Well, Alabama outlawed abortion except for life of the mother. A federal judge had to rule that the state can't prosecute doctors and reproductive health organizations for helping patients travel out of the state to obtain abortions. The Project 2025 plan is for the Republican controlled Congress to at some point pass the most restrictive federal abortion law they can get away with.

That is stripping away the rights of women to choose. There are many religious conservatives who support this.

show 1 reply
tombert04/03/2025

> I’m pretty sure that they weren’t voting for those candidates for the express purpose of stripping away those rights and there were other policies and values that they were voting for.

In some markets, about one third of the entire Trump campaign advertising was fear-mongering about how dangerous LGBTQ people are. They wouldn't have spent so much on this if they didn't think it was a uniquely important to their constituents.

I think you're unequivocally wrong if you don't think that Conservatives in the US are above voting for a single issue.

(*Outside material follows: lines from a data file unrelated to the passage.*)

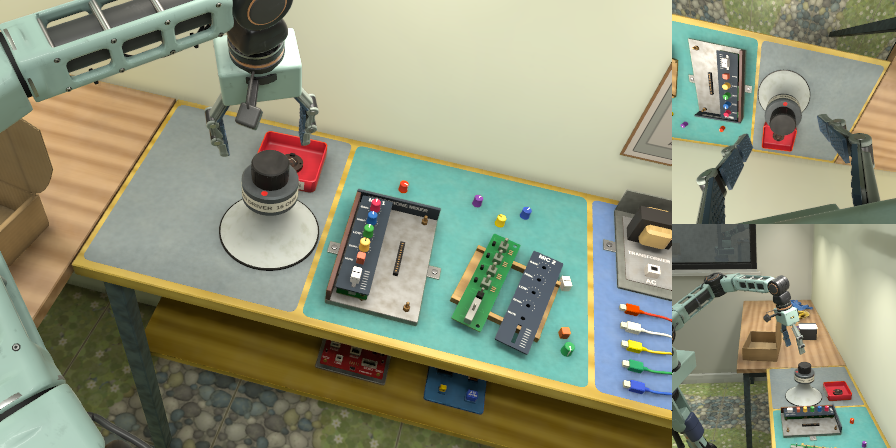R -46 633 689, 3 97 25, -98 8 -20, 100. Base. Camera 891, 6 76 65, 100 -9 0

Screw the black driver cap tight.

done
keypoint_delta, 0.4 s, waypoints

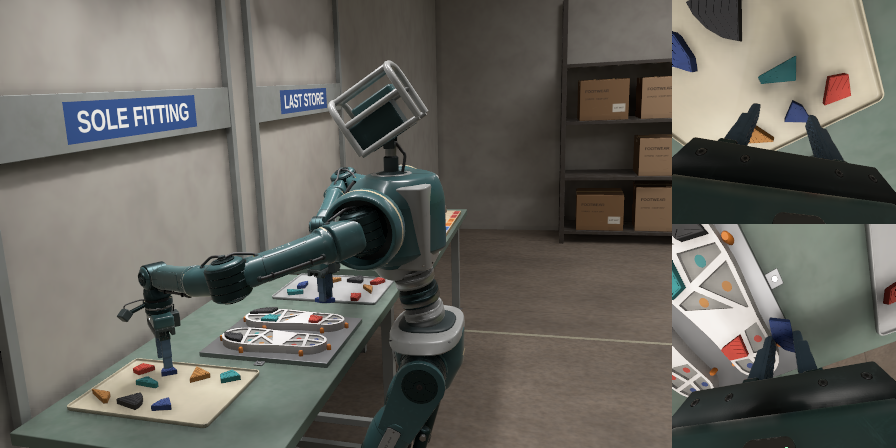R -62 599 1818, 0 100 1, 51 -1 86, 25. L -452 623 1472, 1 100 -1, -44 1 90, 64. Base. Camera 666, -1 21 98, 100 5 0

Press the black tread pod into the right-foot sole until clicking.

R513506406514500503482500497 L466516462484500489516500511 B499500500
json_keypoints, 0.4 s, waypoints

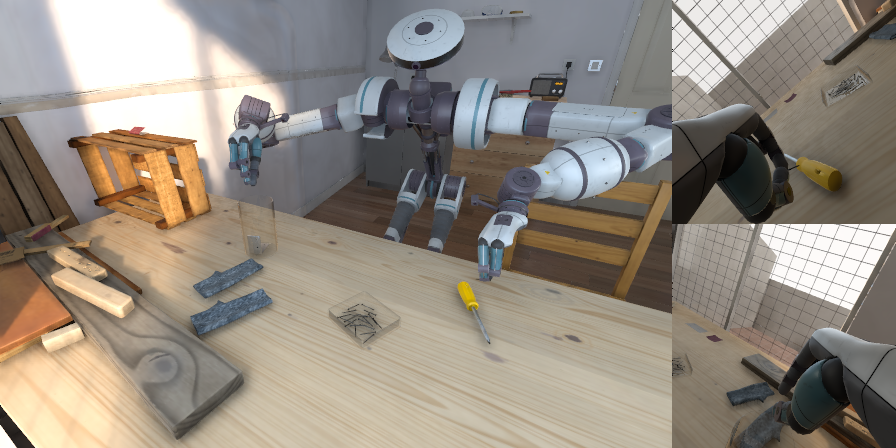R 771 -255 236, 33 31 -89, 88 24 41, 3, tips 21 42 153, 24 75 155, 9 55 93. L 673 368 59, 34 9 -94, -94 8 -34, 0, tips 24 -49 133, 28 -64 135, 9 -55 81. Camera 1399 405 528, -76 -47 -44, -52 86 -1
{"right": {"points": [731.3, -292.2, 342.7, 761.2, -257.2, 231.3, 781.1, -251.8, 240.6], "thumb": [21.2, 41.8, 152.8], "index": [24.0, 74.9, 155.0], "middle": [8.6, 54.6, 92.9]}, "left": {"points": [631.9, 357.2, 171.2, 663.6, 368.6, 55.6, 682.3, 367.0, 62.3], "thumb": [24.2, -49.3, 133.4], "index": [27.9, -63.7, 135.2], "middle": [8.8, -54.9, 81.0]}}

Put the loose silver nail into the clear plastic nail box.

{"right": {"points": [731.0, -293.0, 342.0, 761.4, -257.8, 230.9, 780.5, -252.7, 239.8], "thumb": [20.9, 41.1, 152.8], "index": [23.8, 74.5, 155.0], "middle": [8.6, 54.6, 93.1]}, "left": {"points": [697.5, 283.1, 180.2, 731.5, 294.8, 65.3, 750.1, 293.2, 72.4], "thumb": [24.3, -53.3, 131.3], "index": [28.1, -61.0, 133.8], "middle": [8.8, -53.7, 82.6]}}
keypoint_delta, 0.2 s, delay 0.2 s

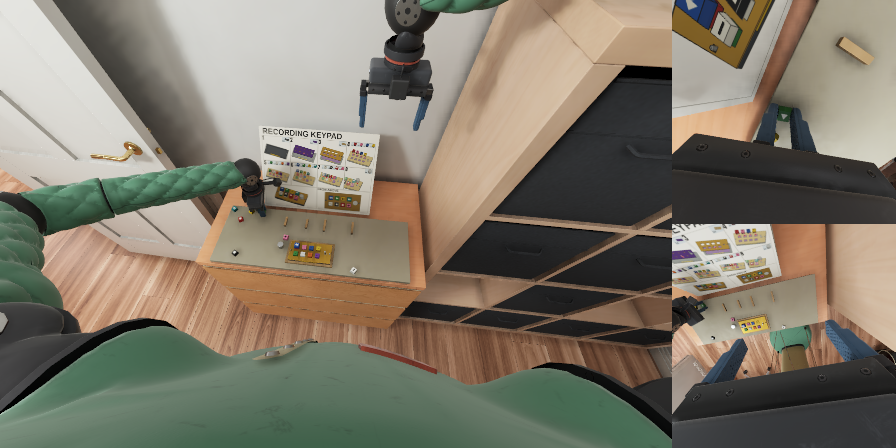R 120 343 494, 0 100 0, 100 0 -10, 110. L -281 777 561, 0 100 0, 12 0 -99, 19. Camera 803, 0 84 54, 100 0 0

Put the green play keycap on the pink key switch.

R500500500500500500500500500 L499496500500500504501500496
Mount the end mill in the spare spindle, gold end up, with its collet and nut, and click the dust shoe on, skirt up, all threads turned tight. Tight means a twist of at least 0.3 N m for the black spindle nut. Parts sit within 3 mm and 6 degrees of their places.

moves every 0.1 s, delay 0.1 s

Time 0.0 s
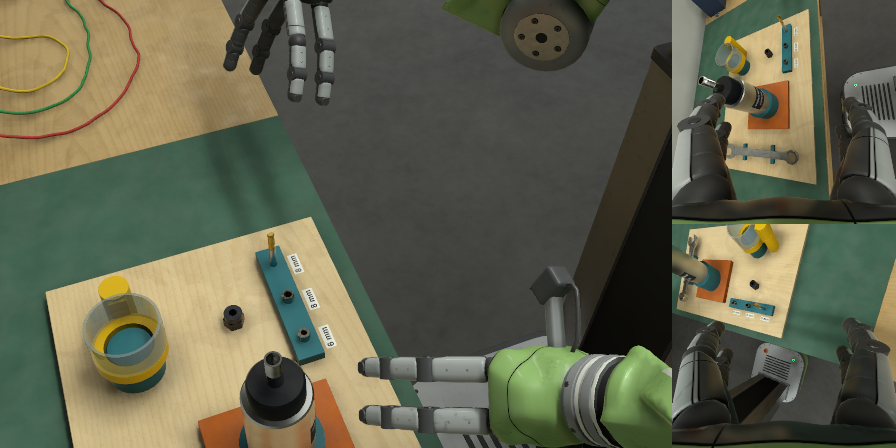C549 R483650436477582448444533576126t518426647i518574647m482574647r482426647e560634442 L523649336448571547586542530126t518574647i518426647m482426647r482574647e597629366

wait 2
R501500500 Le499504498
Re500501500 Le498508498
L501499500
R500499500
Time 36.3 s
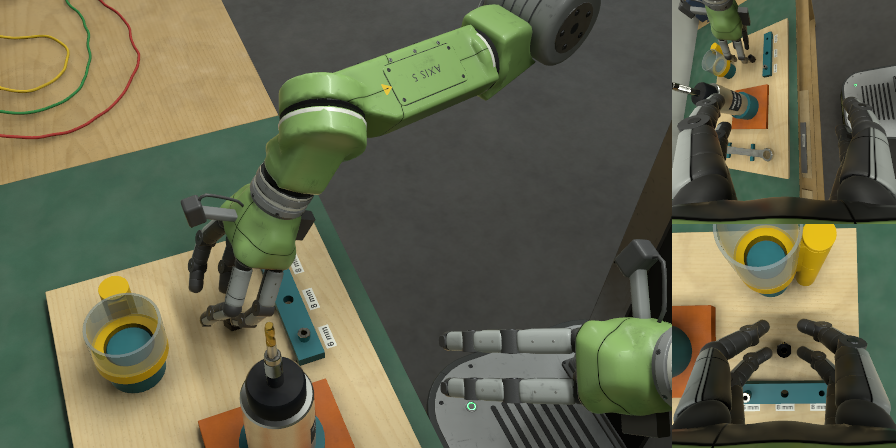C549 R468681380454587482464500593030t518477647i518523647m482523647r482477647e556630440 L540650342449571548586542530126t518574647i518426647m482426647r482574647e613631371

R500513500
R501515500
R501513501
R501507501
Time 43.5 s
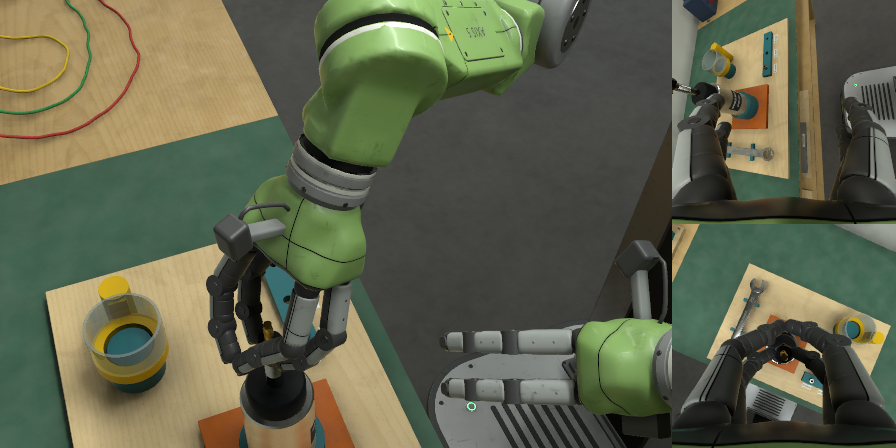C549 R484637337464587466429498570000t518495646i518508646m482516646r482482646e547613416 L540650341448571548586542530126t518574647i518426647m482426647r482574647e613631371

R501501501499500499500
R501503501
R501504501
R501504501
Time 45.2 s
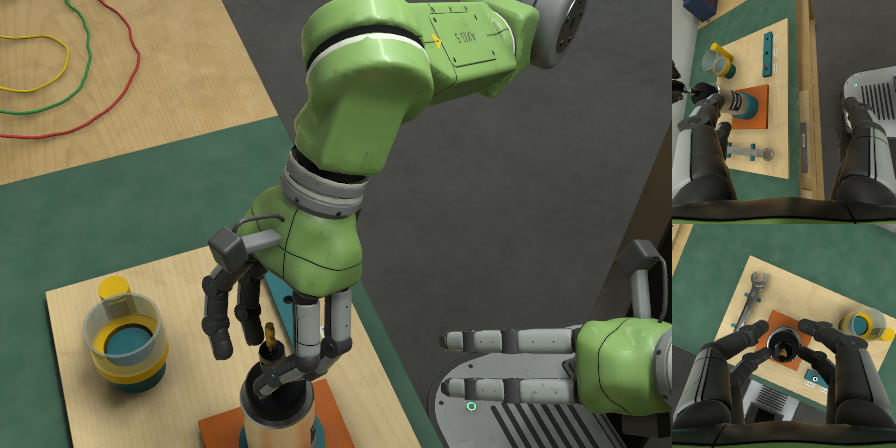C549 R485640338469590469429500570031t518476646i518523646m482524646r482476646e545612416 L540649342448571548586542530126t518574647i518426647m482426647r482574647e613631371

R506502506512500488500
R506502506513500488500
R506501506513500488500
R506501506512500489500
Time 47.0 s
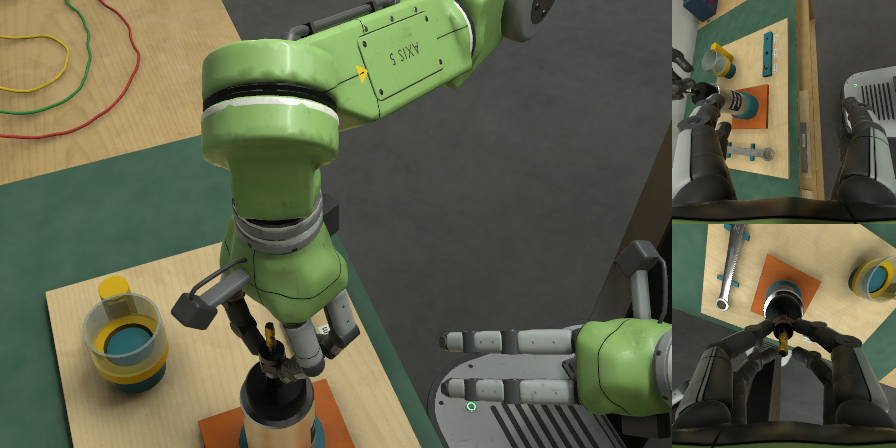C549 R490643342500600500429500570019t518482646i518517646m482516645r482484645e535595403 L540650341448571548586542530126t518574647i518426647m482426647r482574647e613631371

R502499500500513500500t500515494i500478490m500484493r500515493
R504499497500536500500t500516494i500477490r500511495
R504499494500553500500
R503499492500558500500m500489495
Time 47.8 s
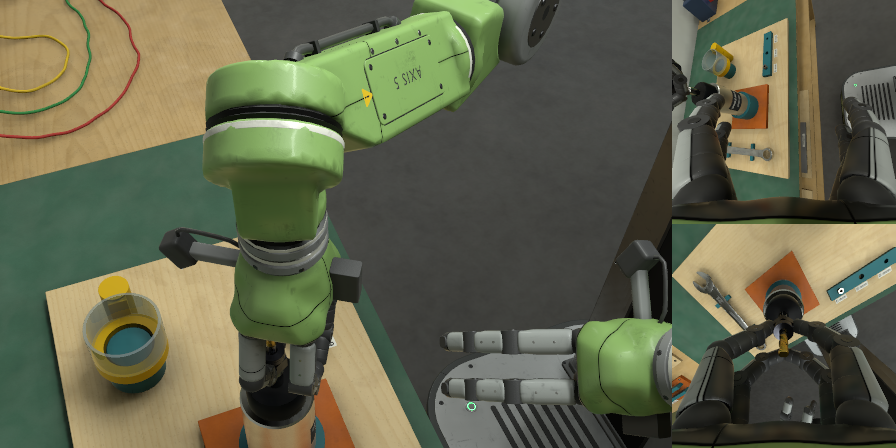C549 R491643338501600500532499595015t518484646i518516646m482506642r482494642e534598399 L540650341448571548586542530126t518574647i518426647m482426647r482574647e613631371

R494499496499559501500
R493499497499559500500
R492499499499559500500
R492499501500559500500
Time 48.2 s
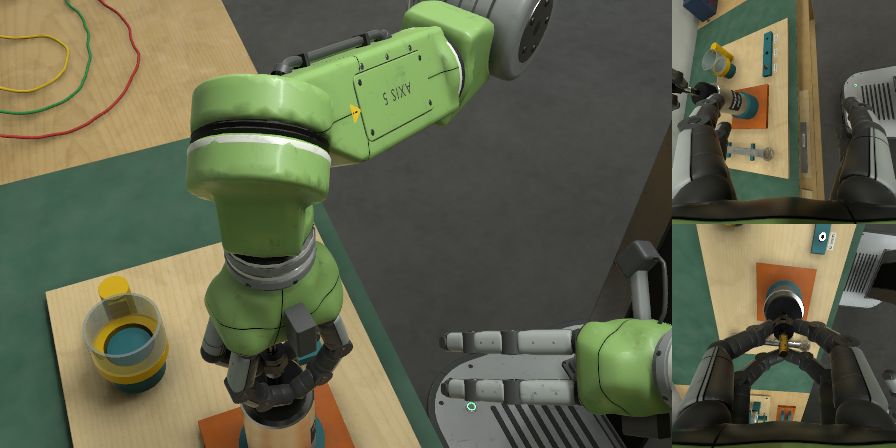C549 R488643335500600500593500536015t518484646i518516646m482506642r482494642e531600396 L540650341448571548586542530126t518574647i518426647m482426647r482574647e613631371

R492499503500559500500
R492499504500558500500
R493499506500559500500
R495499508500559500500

I don't know enough about the Palestine/Israel conflict to be able to make an informed opinion on it, so I won't comment on that.

show 1 reply
watwut04/03/2025

> I think essentially tolerating other peoples opinions and trying to understand where they are coming from is more useful than applying purity tests to your friends and family.

Most of the time this is just being an enabler, who excuses, makes up rationales and blames "the other side" for not being nice enough to extremists. Especially when we talk with about fascist close groups. People who say this achieve only limitations on the opposition to extremists. They rarely or never manage to move extremist into the center.

> I’m pretty sure that they weren’t voting for those candidates for the express purpose of stripping away those rights and there were other policies and values that they were voting for.

Why are you so sure? There are plenty of conservatives who openly talk about it. It is not being tolerant when you decide that no one is allowed to do that observation. You are not being neutral here, you are biasing the discussion toward the extremism when you do it.

UncleMeat04/03/2025

[dead]

curiousgal04/03/2025

[flagged]

alkonaut04/03/2025

> I’m pretty sure that they weren’t voting for those candidates for the express purpose of stripping away those rights and there were other policies and values that they were voting for.

Sure. But this is that age-old meme: You know those people (most people?) in 1930s Germany who supported the Nazi party but they perhaps weren't really for annexations and genocide. You know what they call those people? Nazis.

People who voted for Trump are responsible for the fate of Ukraine, the demise of Nato, the fallout with Canada and Mexico, the inevitable inflation and economic turmoil of tariffs etc. And that's of course even if they only voted for Trump because they hold "traditional republican values", or because of single issues like gun rights, migration or taxes.

> tolerance is necessary

Tolerance stops at intolerance. You can never tolerate intolerance. Apart from that, politics also relies on a few fundamental things like the reliance on facts and experts, and respect for the rule of law. Obviously you can't ever tolerate "politics" which starts to tamper with either of these. Luckily I can keep a tribe which consists of people who agree with this, which can vote for any party in my parliament, and is 98% of the population. I'd hate to be in the US though where the tribes cut down the middle of the population.